[samyzé a la mutard] (loc. tard. PROCRAS.)
L a remise à un temps futur des choses qu’il faudrait absolument faire dans l’instant ne date pas des Modernes.Il est probable que l’homme glandouille depuis la nuit des temps¹ et préfère passer son temps à des âneries plutôt qu’au fond de la mine à pousser des wagonnets. C’est même là l’une des caractéristiques majeures qui le différencie des autre animaux.
Dans les premiers temps du langage françois structuré, pour rendre compte de son retard systématique sur les missives à envoyer, gabelle et dîme à régler, on dit donc du paroissien qu’il moult tarde (ou tarde beaucoup).
Il n’en fallait pas plus au petit peuple de la rue qui n’aime rien tant que le calembour bien torché pour faire de ce moult tarde de la moutarde et créer dans la foulée s’amuser à la moutarde pour celui qui penche plus vers les plaisirs du quotidien (l’amusement) et n’hésite pas à remettre à demain ce que n’importe quel proverbe sérieux lui enjoindrait de faire aujourd’hui.

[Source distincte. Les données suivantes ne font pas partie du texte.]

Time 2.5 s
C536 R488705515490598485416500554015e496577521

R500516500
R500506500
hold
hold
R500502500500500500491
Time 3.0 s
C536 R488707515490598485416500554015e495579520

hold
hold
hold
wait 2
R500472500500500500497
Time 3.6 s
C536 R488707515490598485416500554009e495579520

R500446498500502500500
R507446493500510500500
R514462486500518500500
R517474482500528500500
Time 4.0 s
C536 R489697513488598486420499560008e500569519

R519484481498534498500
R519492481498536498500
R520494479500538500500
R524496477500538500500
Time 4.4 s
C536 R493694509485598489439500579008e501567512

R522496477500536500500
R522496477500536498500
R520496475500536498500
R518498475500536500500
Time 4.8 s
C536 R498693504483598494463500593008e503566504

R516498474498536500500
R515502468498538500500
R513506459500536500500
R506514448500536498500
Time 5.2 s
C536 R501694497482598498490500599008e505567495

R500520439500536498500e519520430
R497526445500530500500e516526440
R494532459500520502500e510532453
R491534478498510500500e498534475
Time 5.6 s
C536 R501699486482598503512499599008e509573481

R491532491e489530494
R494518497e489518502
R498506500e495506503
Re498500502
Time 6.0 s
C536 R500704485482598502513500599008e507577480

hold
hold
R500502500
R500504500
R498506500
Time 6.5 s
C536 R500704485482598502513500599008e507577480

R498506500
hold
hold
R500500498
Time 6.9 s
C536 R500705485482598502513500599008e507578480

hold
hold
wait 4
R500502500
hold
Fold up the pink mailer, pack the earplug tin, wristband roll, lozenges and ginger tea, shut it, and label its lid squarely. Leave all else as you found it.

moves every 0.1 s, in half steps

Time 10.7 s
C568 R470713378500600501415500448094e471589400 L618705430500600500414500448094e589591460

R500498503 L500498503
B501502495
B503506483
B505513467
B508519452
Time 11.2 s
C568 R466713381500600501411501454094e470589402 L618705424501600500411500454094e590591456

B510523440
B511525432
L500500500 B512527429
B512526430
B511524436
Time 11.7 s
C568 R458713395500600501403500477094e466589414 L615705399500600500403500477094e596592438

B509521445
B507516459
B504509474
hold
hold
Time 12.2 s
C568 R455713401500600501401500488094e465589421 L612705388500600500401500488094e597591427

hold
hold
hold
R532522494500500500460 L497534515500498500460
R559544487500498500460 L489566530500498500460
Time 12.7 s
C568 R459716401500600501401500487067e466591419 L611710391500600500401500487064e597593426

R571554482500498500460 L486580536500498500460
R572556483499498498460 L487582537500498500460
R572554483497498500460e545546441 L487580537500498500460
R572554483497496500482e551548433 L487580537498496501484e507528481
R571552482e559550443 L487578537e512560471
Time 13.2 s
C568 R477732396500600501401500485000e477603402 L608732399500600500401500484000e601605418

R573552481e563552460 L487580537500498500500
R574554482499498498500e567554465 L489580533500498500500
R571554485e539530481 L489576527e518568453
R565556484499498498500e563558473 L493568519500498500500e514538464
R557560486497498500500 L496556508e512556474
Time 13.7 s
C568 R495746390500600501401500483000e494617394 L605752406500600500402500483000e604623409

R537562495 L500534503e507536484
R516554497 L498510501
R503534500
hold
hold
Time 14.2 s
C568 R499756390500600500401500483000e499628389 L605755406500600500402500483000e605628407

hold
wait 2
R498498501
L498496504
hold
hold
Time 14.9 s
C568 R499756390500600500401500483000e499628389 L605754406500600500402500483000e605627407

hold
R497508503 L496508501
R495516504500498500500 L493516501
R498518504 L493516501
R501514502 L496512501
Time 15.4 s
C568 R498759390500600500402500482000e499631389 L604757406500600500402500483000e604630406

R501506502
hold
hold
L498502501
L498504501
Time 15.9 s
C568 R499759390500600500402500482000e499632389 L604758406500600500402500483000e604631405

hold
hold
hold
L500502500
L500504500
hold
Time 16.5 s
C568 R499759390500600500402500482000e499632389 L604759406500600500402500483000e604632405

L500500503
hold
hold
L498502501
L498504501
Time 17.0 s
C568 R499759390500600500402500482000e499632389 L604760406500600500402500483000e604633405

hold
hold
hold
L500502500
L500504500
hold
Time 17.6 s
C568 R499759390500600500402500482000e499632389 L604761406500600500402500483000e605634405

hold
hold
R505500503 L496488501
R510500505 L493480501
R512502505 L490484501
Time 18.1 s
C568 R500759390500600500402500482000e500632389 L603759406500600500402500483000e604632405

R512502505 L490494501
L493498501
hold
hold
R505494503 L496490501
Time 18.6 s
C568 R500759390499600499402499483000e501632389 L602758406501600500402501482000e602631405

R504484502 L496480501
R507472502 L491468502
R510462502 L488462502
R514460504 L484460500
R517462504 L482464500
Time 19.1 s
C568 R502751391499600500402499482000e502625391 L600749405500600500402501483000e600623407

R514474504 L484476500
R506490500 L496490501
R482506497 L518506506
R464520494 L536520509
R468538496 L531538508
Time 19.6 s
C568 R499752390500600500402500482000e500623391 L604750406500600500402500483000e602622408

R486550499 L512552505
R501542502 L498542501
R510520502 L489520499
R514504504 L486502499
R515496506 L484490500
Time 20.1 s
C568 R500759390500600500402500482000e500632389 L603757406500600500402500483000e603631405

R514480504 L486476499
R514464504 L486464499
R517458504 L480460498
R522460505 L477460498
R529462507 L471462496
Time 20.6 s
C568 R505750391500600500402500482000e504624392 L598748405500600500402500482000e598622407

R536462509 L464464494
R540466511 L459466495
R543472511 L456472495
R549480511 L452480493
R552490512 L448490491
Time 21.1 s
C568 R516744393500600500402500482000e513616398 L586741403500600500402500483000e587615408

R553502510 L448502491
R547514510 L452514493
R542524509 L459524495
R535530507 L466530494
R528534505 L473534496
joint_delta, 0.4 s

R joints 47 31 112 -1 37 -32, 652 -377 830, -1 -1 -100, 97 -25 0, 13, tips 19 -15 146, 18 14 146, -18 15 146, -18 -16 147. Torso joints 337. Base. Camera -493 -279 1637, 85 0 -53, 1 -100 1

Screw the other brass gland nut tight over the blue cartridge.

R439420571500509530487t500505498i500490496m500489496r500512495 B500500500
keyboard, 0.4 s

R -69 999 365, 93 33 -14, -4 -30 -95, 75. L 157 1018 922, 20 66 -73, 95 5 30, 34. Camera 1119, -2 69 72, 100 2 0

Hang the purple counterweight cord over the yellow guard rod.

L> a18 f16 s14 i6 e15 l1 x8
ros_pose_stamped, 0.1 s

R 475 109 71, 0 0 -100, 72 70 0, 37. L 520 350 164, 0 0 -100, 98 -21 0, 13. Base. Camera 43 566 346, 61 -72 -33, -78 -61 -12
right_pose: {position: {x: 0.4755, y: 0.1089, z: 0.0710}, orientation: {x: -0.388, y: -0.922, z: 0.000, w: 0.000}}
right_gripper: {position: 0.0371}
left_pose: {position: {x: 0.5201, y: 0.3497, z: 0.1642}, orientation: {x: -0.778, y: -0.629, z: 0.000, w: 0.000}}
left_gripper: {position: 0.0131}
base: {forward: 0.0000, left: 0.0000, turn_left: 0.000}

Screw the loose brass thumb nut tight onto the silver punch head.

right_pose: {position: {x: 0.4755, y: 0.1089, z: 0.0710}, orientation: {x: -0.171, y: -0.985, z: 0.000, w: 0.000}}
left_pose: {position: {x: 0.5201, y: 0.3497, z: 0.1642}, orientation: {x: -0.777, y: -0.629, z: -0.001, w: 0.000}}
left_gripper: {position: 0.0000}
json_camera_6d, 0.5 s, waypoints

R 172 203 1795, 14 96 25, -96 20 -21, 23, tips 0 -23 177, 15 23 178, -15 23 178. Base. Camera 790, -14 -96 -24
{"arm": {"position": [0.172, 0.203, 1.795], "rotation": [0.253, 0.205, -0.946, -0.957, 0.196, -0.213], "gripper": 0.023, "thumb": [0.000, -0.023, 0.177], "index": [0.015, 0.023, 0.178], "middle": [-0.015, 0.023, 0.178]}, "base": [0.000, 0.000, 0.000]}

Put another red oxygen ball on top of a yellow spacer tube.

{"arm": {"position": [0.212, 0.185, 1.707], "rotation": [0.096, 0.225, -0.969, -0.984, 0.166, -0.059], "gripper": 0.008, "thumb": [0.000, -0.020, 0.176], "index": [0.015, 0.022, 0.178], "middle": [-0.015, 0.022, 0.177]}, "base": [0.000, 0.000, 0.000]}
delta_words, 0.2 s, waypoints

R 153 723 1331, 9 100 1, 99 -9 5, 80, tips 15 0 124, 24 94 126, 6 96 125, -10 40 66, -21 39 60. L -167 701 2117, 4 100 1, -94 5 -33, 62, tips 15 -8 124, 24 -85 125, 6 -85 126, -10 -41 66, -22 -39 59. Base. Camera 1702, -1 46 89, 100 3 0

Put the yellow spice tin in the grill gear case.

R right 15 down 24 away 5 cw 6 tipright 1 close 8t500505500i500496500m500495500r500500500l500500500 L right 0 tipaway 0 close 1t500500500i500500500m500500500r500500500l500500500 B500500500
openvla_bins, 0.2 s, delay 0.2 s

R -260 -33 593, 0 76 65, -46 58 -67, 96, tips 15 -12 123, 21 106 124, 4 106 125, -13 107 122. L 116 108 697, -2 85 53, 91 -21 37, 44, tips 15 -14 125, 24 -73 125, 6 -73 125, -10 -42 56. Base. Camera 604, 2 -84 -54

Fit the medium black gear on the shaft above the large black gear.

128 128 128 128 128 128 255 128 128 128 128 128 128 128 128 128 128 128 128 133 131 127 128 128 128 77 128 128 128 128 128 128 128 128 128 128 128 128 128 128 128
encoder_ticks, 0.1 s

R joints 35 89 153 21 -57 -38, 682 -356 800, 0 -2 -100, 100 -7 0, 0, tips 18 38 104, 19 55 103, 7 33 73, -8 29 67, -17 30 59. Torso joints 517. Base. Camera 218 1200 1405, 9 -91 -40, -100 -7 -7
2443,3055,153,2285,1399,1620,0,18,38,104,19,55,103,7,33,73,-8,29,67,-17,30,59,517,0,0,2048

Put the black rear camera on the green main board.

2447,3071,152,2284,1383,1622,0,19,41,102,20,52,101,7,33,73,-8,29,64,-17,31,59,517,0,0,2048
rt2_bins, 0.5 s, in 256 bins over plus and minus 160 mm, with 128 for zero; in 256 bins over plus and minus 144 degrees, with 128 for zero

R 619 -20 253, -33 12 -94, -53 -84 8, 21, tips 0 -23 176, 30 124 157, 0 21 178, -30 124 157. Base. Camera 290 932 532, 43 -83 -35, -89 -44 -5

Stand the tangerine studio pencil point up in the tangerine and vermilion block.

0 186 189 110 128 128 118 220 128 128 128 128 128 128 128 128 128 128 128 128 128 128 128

L’expression s’amuser à la moutarde connaît une période d’expansion unique de 673 à 751, bien servie qu’elle est par les rois fainéants (successivement Thierry III, Clovis III, Childebert III, Dagobert II, Chilpéric II, Thierry IV et Childéric III), plus portés sur les agapes que sur la réforme du pays.
Moult tarder, ou s’amuser à la moutarde, est alors la meilleure façon de régner.
Même si le nettement plus redoutable pour la prononciation – et conséquemment emphatique – procrastiner (du latin procrastinatio) est signalé dès 1520, c’est s’amuser à la moutarde qui va dominer l’expression du temps laissé à tous les plaisirs préférablement au boulot pendant des centaines d’années, jusqu’à un cocasse événement qui va remettre en cause son usage.
En 2014, un secrétaire d’État chargé du Commerce extérieur, de la Promotion du tourisme et des Français de l’étranger, qui s’était un peu trop amusé à la moutarde et avait omis de déclarer ses revenus sur quatre années conformément à l’usage en vigueur pour tout administré, est condamné par la justice française peu encline à admettre la phobie administrative comme une raison valable au report de ces démarches.Dès lors, plus aucune possibilité de remettre à plus tard le remplissage de sa feuille d’impôts, le paiement de ses loyers ou de ses amendes, l’acquittement de ses factures d’eau. S’amuser à la moutarde est bannie du langage en même temps que l’éphémère ministre l’est du gouvernement et de la vie politique.
L’époque moderne n’est plus aux peu pressés, aux glandouilleurs, aux laisse-on-débarrassera-tout-ça-demain de fin de soirée arrosée. L’époque n’est plus à l’amusement à la moutarde.